Fluttershy looked up to Luna. She blushed uncomfortably, looking down at her hooves.

“Yes, right,” she said quickly. “So, about seven-hundred years ago, three-hundred after my banishment, Celestia’s heart was broken. She wanted me back and would do anything.”

“Couldn’t she just bring you back?” asked Fluttershy. “I mean, she did cast the spell.”

“No, Nightmare Moon was still a threat, and without the elements I’d stay that way,” replied Luna. “It was no coincidence that the elements reawakened when I did, but that’s another story for another day.”

“A really good story too!” added Pinkie.

“Right, so Celestia, looking to reunite with me, enlisted the help of a few ponies to craft a powerful spell to help her travel through time to that moment seven-hundred years later. It was part time-travel, but we also managed to change fate a little bit.”

“They called it The Ferry,” interjected Pinkie again.

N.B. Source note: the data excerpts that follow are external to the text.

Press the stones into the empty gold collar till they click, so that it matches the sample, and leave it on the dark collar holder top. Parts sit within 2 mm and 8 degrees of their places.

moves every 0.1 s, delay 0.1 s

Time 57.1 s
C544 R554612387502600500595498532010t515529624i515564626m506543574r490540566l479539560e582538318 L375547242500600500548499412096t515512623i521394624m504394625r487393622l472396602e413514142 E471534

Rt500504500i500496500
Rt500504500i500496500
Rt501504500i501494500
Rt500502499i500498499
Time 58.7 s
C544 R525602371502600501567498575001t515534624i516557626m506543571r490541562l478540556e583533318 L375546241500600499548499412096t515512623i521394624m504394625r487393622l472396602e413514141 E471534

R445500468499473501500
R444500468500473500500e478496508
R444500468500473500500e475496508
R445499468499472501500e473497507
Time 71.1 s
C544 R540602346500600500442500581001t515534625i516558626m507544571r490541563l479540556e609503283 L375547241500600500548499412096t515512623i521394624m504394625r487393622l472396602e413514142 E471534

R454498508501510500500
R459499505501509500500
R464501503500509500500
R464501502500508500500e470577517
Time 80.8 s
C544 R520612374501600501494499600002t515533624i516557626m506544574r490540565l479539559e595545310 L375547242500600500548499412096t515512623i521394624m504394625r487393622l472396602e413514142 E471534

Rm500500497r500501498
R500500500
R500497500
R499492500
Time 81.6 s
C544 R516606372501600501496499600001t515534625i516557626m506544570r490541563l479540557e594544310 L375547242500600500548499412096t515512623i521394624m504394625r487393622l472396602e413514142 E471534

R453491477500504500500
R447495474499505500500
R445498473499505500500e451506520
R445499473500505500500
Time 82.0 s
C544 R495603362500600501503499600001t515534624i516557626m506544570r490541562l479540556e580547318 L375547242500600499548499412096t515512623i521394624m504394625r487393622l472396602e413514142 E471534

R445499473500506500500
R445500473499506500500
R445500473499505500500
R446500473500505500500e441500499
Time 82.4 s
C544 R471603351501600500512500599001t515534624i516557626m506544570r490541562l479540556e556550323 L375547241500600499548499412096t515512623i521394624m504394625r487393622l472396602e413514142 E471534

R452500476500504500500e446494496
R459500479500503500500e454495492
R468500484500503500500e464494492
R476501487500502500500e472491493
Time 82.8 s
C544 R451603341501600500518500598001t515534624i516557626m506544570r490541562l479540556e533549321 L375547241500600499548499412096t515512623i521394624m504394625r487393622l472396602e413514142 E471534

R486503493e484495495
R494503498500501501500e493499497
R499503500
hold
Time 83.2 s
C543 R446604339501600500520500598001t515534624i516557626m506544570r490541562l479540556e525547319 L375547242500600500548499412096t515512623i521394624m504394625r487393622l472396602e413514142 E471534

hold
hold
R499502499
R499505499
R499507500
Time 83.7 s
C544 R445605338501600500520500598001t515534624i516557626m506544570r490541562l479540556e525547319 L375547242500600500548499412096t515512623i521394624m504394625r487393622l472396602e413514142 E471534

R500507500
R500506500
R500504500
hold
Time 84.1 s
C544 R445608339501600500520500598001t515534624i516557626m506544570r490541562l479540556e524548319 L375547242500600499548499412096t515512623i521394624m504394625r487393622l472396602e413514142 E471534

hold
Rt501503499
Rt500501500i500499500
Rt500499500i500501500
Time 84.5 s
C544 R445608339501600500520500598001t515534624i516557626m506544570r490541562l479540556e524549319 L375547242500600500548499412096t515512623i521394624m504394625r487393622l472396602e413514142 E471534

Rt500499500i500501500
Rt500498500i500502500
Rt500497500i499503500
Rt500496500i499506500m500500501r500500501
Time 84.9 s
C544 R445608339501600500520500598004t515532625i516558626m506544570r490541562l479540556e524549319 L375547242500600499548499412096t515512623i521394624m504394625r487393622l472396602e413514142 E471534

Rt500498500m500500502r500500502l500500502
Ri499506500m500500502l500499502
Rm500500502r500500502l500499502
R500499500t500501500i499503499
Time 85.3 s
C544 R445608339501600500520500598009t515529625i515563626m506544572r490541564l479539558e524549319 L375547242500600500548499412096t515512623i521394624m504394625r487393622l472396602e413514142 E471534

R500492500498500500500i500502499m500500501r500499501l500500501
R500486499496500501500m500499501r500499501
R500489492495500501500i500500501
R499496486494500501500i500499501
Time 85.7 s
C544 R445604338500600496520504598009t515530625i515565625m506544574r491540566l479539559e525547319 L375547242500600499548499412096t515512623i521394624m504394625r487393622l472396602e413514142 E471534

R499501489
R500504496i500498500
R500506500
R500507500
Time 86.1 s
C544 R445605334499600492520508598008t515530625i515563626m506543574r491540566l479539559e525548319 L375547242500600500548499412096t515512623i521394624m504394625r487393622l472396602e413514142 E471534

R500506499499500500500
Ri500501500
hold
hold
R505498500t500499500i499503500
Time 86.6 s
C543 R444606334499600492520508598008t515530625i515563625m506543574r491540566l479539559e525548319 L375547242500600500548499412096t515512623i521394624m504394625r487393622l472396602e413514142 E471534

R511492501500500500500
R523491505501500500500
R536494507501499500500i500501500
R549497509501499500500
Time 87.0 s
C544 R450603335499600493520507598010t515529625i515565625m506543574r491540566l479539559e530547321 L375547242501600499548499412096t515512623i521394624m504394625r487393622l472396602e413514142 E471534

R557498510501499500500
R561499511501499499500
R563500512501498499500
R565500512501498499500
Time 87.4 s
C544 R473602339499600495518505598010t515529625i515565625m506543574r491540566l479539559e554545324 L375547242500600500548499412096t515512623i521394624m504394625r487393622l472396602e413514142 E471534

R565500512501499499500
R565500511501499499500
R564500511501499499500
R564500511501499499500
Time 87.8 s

“It would bring Celestia to me, and then let us live together for eternity, thus the name, but we feared other ponies would use it for malicious purposes. It was supposed to end when we were reunited. Celestia would travel through seven centuries to reunite with me, the Ferry dispelling itself.”

“All this was written in a diary that contained the spell, which Twilight found,” said Pinkie. “Then she went and rewrote it cause she’s cray cray!” Pinkie’s mane produced the diary. “But then I was like, ‘silly Twilight, rewriting time is best done Pinkie Pie style’, and then I fixed it all!”

“That detail eludes me,” said Luna. “Could you enlighten us as to what you did?”

“Oh princess, it was easy. Do you know why when you reunited with Celestia, the Ferry didn’t dispel itself?”

Luna shook her head. “I figured it was because we never truly reunited. I mean, she didn’t even remember my name when I returned.”

“Name?” asked Fluttershy.

“Selena.”

“Well, Princess Selena,” said Pinkie. “The spell didn’t end because it was never about you and Celestia. It was about you and Fluttershy.”

“Us?” whispered Fluttershy.

“Bingo. You two ended the spell. Pretty romantic if you ask me.”

“And, pray tell, how did this happen?” asked Selena. “Did you change the spell?”

“I—umm… Long story,” she replied. “But yes. For saving the world, I take payment in cupcakes, helium tanks, and rent money."

“So, does that mean everyone is okay and that I didn’t end the world?” asked Fluttershy.

“Yeah, they’re on their way with a few friends,” replied Pinkie. “Try to be really supportive of Twilight though. She’s beating herself up pretty bad over this…”

The three of them heard the sounds of voices. They turned in the direction of the rising sun as it peaked over the distant mountains and saw the silhouettes of familiar ponies approaching. Fluttershy almost began to cry.

“Oh, one last thing,” said Pinkie. “Ever wonder what we grow on a rock farm?”

Fluttershy and Luna turned to one another with confused looks, but noticed a flower on the ground between them sprout up beneath the dirt. Then, even beneath their hooves, lush greenery and wild flora bloomed to life like wildfire across the farm and countryside. The magic of it all left Fluttershy speechless, even more so when she realized where she was.

Pinkie Pie picked up a flower and sniffed it heavily, leaving her a little light-headed. It began to glow and so did the rest of the meadow.

“They ask me, Pinkie, how do you grow rocks? Isn’t that impossible?” she said. “And I say, Silly goose, we don’t grow rocks. We grow happiness.”